So it isn’t surprising that that most New York of activities interested him. Yachts. The Mavourneen was a motor yacht built in 1907, the family had it only till the outbreak of World War I when it has handed over to the coastal defense effort.
Lucy kept a detailed account of several of the trips they took along the east coast waterways and the St Lawrence/Champlain canal systems. George took excellent photographs as well.
“Thursday, Aug. 8 (1907)
Entire morning spent in puttering, until twelve o’clock, then Captain G. raised his flags and the M. was in commission! We had luncheon, said goodbye to all the Cramptons, and at eight minutes of three we broke out the anchor and off we went. The little Cramptons set off giant fire crackers and everybody waved and we were very happy at starting. She moved deliciously thro the water, the day was fine, and it seemed too good to be true that we were actually moving away from Morris Cove. Note: Do Not try to buy anything in the line of provisions at Cousin Eli’s grocery store, he hasn’t anything one wants and what one buys is sour.

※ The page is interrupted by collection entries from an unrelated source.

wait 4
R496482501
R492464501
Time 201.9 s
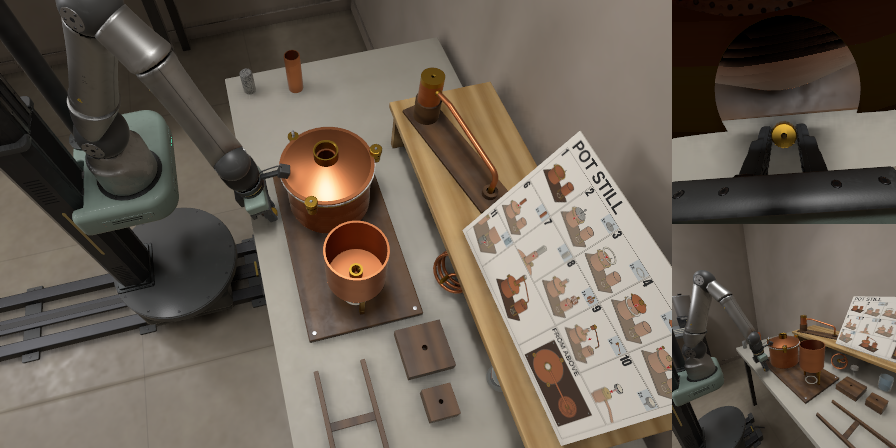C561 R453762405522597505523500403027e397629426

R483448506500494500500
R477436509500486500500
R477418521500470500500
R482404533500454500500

We pulled in behind Duck Island Breakwater to lie there for the night. It was so warm that we thought we would get in for a swim. I came up in ballet costume to find the temperature lower by about forty degrees, a squall blowing and Captain G. busy finding another anchorage not quite so near the stern of a great black schooner that seemed to be dragging back upon us. We did get in a chiefly refreshing swim, then a sunset and dinner, soon to bed, and our first day was too joyous!
Saw porpoises. L.M.C.”

*the Cramptons were the family who built the boat down at Morris Cove, Ct.